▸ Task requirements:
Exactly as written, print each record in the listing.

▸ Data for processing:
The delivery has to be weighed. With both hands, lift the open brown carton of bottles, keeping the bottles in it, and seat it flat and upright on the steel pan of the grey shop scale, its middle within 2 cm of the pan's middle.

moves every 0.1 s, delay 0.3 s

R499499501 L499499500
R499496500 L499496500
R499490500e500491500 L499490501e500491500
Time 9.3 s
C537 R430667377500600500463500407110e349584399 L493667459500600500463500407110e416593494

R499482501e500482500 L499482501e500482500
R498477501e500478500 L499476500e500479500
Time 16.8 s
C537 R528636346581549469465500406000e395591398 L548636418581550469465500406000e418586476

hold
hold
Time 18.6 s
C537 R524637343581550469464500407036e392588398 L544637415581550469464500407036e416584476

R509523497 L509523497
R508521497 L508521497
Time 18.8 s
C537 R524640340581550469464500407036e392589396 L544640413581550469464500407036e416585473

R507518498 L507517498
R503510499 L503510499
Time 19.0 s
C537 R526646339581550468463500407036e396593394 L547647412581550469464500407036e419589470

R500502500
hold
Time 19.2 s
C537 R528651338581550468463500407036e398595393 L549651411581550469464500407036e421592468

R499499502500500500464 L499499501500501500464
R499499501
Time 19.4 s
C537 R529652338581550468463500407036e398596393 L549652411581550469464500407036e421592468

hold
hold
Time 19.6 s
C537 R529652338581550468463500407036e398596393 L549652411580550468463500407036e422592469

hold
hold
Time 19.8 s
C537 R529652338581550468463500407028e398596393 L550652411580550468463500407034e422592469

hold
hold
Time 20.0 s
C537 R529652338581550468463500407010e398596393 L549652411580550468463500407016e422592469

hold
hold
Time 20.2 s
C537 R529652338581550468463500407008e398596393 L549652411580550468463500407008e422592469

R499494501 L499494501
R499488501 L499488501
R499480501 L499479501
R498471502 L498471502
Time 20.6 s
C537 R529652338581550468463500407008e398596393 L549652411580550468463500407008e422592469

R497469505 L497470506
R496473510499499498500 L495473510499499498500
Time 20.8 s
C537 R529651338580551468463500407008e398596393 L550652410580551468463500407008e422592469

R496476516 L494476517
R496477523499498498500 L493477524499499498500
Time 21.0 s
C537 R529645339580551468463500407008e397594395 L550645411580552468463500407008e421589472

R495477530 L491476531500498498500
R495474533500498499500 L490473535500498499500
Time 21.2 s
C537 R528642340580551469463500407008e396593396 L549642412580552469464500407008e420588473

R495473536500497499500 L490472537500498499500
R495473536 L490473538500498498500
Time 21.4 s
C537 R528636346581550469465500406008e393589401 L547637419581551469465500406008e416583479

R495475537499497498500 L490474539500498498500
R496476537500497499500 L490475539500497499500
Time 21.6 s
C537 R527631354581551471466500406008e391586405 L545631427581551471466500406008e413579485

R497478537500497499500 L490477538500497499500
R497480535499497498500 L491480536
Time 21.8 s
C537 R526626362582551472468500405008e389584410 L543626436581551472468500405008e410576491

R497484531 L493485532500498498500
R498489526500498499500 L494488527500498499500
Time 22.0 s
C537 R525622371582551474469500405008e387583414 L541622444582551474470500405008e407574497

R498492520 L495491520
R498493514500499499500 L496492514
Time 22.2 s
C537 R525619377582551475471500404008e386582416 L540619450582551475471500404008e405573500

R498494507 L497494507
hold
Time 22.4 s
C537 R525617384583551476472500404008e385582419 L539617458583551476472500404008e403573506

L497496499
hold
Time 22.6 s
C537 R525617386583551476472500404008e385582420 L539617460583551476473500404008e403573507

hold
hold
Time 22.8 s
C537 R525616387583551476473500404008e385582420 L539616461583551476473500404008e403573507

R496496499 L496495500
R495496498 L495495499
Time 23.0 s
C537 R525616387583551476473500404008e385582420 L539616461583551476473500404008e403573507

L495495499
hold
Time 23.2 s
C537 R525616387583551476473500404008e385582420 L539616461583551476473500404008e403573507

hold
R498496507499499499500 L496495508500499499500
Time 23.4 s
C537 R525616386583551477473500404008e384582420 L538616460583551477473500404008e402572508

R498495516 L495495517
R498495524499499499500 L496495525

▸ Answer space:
The delivery has to be weighed. With both hands, lift the open brown carton of bottles, keeping the bottles in it, and seat it flat and upright on the steel pan of the grey shop scale, its middle within 2 cm of the pan's middle.

moves every 0.1 s, delay 0.3 s

R499499501 L499499500
R499496500 L499496500
R499490500e500491500 L499490501e500491500
Time 9.3 s
C537 R430667377500600500463500407110e349584399 L493667459500600500463500407110e416593494

R499482501e500482500 L499482501e500482500
R498477501e500478500 L499476500e500479500
Time 16.8 s
C537 R528636346581549469465500406000e395591398 L548636418581550469465500406000e418586476

hold
hold
Time 18.6 s
C537 R524637343581550469464500407036e392588398 L544637415581550469464500407036e416584476

R509523497 L509523497
R508521497 L508521497
Time 18.8 s
C537 R524640340581550469464500407036e392589396 L544640413581550469464500407036e416585473

R507518498 L507517498
R503510499 L503510499
Time 19.0 s
C537 R526646339581550468463500407036e396593394 L547647412581550469464500407036e419589470

R500502500
hold
Time 19.2 s
C537 R528651338581550468463500407036e398595393 L549651411581550469464500407036e421592468

R499499502500500500464 L499499501500501500464
R499499501
Time 19.4 s
C537 R529652338581550468463500407036e398596393 L549652411581550469464500407036e421592468

hold
hold
Time 19.6 s
C537 R529652338581550468463500407036e398596393 L549652411580550468463500407036e422592469

hold
hold
Time 19.8 s
C537 R529652338581550468463500407028e398596393 L550652411580550468463500407034e422592469

hold
hold
Time 20.0 s
C537 R529652338581550468463500407010e398596393 L549652411580550468463500407016e422592469

hold
hold
Time 20.2 s
C537 R529652338581550468463500407008e398596393 L549652411580550468463500407008e422592469

R499494501 L499494501
R499488501 L499488501
R499480501 L499479501
R498471502 L498471502
Time 20.6 s
C537 R529652338581550468463500407008e398596393 L549652411580550468463500407008e422592469

R497469505 L497470506
R496473510499499498500 L495473510499499498500
Time 20.8 s
C537 R529651338580551468463500407008e398596393 L550652410580551468463500407008e422592469

R496476516 L494476517
R496477523499498498500 L493477524499499498500
Time 21.0 s
C537 R529645339580551468463500407008e397594395 L550645411580552468463500407008e421589472

R495477530 L491476531500498498500
R495474533500498499500 L490473535500498499500
Time 21.2 s
C537 R528642340580551469463500407008e396593396 L549642412580552469464500407008e420588473

R495473536500497499500 L490472537500498499500
R495473536 L490473538500498498500
Time 21.4 s
C537 R528636346581550469465500406008e393589401 L547637419581551469465500406008e416583479

R495475537499497498500 L490474539500498498500
R496476537500497499500 L490475539500497499500
Time 21.6 s
C537 R527631354581551471466500406008e391586405 L545631427581551471466500406008e413579485

R497478537500497499500 L490477538500497499500
R497480535499497498500 L491480536
Time 21.8 s
C537 R526626362582551472468500405008e389584410 L543626436581551472468500405008e410576491

R497484531 L493485532500498498500
R498489526500498499500 L494488527500498499500
Time 22.0 s
C537 R525622371582551474469500405008e387583414 L541622444582551474470500405008e407574497

R498492520 L495491520
R498493514500499499500 L496492514
Time 22.2 s
C537 R525619377582551475471500404008e386582416 L540619450582551475471500404008e405573500

R498494507 L497494507
hold
Time 22.4 s
C537 R525617384583551476472500404008e385582419 L539617458583551476472500404008e403573506

L497496499
hold
Time 22.6 s
C537 R525617386583551476472500404008e385582420 L539617460583551476473500404008e403573507

hold
hold
Time 22.8 s
C537 R525616387583551476473500404008e385582420 L539616461583551476473500404008e403573507

R496496499 L496495500
R495496498 L495495499
Time 23.0 s
C537 R525616387583551476473500404008e385582420 L539616461583551476473500404008e403573507

L495495499
hold
Time 23.2 s
C537 R525616387583551476473500404008e385582420 L539616461583551476473500404008e403573507

hold
R498496507499499499500 L496495508500499499500
Time 23.4 s
C537 R525616386583551477473500404008e384582420 L538616460583551477473500404008e402572508

R498495516 L495495517
R498495524499499499500 L496495525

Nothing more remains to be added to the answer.